Now they drink squash, juice and milk (and fizzy stuff from time to time) to varying degrees - but more water than anything else.

I was always under the impression that anything in a sippy cup meant that teeth would be "bathed" in it, so if there is juice or squash in the cup, teeth are being bathed in a sugary solution. I think sugary drinks are better in open cups (when children can manage these) because the drink goes straight down and you do not get the bathing effect. I may be wrong though! I don't think you are overreacting.

VicToryA · 13/05/2010 10:25

cupcakes, I agree.

That said, I would ask a CM not to give my children any of the 'tooth friendly' juices because of the aspartame thing. But I think nurseries go in for that junk too.

On the whole, if you want a job doing properly (including looking after your own children), you need to do it yourself. If you can't, you have to put up with other people's way of doing it.

cupcakesandbunting · 13/05/2010 10:27

Bit of a difference between very weak juice and arsenic, QS. I battle with my granadmother about DS not having sugar on his strawberries and other "it didn't do YOU any harm" dietary habits but the weak juice thing is a bit TOO halo-polisher IMO. I worry more about the sugar that DS takes in from the amount of fruit he wolfs down rather than the miniscule amount that he gets from the teeny bit of cordial he drinks.

MrsKitty · 13/05/2010 10:44

I agree with mistletoekisses - Why make it part of his regular diet? It's unnecessary and seem to be happening purely to make your CMs life easier.

DS is 3 and goes to nursery. They serve squash a couple of times a day but I have requested that he does not have it (water instead, please). Occasionally they'll give him squash (usually if his key worker/regular girls aren't around and the other person forgets)...This I don't have a major problem with as it only happens occasionally, although I do find it mildly irritating, but what I don't want, and what I would object to in the case of the OP is squash becoming a part of his regular diet.

My issue with squash, by the way, is not the sugar - it's the Asparatame (or however you spell it).

OP - YANBU (Although it might be a little OTT to move him from your CM unless there are other issues you have concern with.)

Elffriend · 13/05/2010 10:50

YANBU. You are paying the childminder and have a contract in place (whether written or not). Part of that contract for me would be about respecting the wishes of the parent. I have no strong feelings at all about what other children do or do not drink but if I had made it clear to the CM that I did not want DS to have squash then I would be pissed off at someone arrogant enough to override me without talking to me first (who is being paid to look after DS). One thing to say to me, oh, he is not drinking much, how would it be if I tried him with some very dilute squash but wuite another to think, "oh sod the parent/my employer, I'll do what I like".

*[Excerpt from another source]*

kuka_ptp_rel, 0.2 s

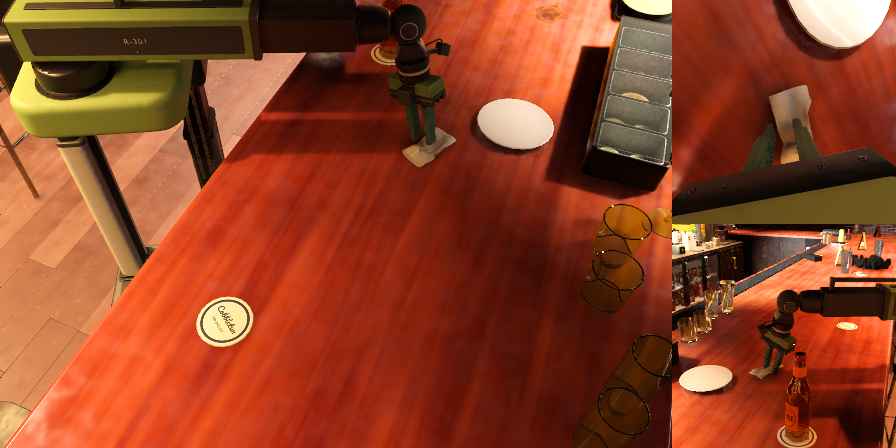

If all else great I would not move DS but I would put my foot down and then, if no change would consider this to be a concern and move him.

And the PFB thing in this context does irritate me - it's becoming the equivalent of "PC gorn maaaad" to say that you should not try to do what you believe is best for your baby (not a teenager, a baby).

Anyway, I'm supposed to be swotting for a job interview not nosing at mumsnet so I'm off!

cupcakesandbunting · 13/05/2010 10:51

Of course OP has every right to stipulate whatever rules she chooses to her CM wrt he own child, whether that be that he drinks water exclusively or pint glasses of full-fat coke but I just think that completely sacking a CM for this is a wee bit precious. Just tell her "absolutely nothing to drink for DS but water, thankyou" and move on.